Apache Arrow
Apache Arrow is an in-memory columnar data format across various systems such as Apache Spark, Impala, Apache Drill.
Arrow have a columnar data represent format - Value Vectors. There are various types of value vectors depending on the data type.

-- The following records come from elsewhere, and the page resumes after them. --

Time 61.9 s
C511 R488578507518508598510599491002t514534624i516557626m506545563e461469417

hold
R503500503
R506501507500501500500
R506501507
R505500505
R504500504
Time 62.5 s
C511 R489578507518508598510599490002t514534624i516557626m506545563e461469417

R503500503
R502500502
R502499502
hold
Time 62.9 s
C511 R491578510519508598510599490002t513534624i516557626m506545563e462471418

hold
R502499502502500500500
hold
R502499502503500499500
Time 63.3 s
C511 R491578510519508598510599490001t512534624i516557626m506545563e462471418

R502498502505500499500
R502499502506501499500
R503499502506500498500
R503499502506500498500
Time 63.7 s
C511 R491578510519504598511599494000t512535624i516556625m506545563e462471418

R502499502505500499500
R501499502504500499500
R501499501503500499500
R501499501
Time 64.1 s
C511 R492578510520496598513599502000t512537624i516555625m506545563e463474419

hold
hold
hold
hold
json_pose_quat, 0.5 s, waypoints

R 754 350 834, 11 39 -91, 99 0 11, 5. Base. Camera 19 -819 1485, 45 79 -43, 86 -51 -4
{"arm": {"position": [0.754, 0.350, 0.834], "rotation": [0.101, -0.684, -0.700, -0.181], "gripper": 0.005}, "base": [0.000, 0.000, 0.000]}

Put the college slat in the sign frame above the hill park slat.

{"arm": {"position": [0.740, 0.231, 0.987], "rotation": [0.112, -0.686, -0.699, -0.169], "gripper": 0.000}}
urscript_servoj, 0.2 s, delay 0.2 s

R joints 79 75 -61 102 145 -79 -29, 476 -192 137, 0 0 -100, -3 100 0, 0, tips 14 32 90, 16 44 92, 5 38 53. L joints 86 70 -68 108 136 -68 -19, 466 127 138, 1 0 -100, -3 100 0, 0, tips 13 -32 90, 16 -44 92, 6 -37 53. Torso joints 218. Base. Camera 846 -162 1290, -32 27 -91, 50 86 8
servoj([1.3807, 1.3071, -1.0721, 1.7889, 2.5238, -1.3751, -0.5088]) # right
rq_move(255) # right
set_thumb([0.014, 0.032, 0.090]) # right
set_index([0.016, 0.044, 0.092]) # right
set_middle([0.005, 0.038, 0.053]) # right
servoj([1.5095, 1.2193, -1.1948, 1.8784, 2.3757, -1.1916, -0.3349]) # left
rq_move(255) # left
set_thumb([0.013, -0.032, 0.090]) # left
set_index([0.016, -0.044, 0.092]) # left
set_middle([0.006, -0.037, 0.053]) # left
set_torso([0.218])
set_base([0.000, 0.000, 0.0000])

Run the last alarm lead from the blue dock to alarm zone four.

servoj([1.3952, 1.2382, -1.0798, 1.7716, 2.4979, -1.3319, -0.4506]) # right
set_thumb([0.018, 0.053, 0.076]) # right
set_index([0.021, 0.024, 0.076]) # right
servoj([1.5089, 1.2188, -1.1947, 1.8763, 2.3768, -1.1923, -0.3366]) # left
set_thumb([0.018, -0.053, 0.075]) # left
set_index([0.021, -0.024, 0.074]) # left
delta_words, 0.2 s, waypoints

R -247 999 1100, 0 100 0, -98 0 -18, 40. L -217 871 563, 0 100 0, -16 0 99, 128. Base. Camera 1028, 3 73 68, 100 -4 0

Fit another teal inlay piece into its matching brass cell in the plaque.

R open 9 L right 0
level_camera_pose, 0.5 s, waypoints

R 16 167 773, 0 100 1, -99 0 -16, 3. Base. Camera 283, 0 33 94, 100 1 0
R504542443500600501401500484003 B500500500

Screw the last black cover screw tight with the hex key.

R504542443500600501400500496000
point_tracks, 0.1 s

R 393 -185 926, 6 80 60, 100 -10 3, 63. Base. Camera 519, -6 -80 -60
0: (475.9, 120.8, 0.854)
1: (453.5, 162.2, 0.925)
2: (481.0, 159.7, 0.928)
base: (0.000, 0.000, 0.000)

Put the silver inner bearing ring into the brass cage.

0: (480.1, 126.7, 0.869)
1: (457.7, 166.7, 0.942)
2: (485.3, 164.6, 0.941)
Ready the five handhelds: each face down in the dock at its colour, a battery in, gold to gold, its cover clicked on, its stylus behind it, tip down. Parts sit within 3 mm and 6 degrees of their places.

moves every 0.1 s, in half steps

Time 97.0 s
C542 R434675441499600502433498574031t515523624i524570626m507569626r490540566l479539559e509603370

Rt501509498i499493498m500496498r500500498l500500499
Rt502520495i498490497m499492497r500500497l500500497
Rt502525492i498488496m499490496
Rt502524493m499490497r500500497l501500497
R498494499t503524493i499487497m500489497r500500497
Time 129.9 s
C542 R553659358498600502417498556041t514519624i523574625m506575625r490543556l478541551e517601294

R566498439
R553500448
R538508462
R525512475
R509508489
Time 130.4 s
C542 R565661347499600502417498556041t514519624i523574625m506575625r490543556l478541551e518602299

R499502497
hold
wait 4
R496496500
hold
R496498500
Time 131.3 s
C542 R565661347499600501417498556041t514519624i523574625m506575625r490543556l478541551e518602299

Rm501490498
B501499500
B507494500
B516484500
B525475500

In this post, I serialize NullableIntVector to a file and deserialize from it.
Sample Code
Getting Started
The arrow-vector
module is already in maven repos.
pom.xml:
1<dependencies>
2 <!-- https://mvnrepository.com/artifact/org.apache.arrow/arrow-vector -->
3 <dependency>
4 <groupId>org.apache.arrow</groupId>
5 <artifactId>arrow-vector</artifactId>
6 <version>0.4.0</version>
7 </dependency>
8</dependencies>
Write to file
The sample code that writing NullableIntValue to a file is follow:
1public static void write(String path, BufferAllocator allocator) throws IOException {
2
3 try (FileOutputStream out = new FileOutputStream(path)) {
4 NullableIntVector vector = new NullableIntVector("test", allocator);
5 vector.allocateNew();
6 NullableIntVector.Mutator mutator = vector.getMutator();
7 mutator.set(0, 3);
8 mutator.set(1, 2);
9 mutator.set(2, 1);
10 mutator.set(3, 4);
11 mutator.setValueCount(4);
12
13 VectorSchemaRoot root = new VectorSchemaRoot(asList(vector.getField()), asList((FieldVector) vector), 4);
14 try (ArrowWriter writer = new ArrowFileWriter(root, null, Channels.newChannel(out))) {
15 writer.writeBatch();
16 }
17 }
18}
Read from file
The sample code that reading NullableIntValue from a file is follow:
1public static void read(String path, BufferAllocator allocator) throws IOException {
2 byte[] byteArray = Files.readAllBytes(FileSystems.getDefault().getPath(path));
3 SeekableReadChannel channel = new SeekableReadChannel(new ByteArrayReadableSeekableByteChannel(byteArray));
4 try (ArrowFileReader reader = new ArrowFileReader(channel, allocator)) {
5
6 for (ArrowBlock block : reader.getRecordBlocks()) {
7 reader.loadRecordBatch(block);
8 FieldReader fieldReader = reader.getVectorSchemaRoot().getVector("test").getReader();
9 System.out.println("buf[0]: " + fieldReader.readInteger());
10 fieldReader.setPosition(1);
11 System.out.println("buf[1]: " + fieldReader.readInteger());
12 fieldReader.setPosition(2);
13 System.out.println("buf[2]: " + fieldReader.readInteger());
14 fieldReader.setPosition(3);
15 System.out.println("buf[3]: " + fieldReader.readInteger());
16 }
17 }
18}
Caller
The sample code that calling these write/read methods are follow:
1public static void main(String[] args) throws IOException {
2 write("test", new RootAllocator(Long.MAX_VALUE));
3 read("test", new RootAllocator(Long.MAX_VALUE));
4}
And run this…
1buf[0]: 3
2buf[1]: 2
3buf[2]: 1
4buf[3]: 4
Conclusion
In this post, I tried to ser/des with Apache Arrow. I think that outputting data to a file with Apache Arrow is not an essential usage. Because I want to the executable Apache Arrow code, I did. Enjoy it!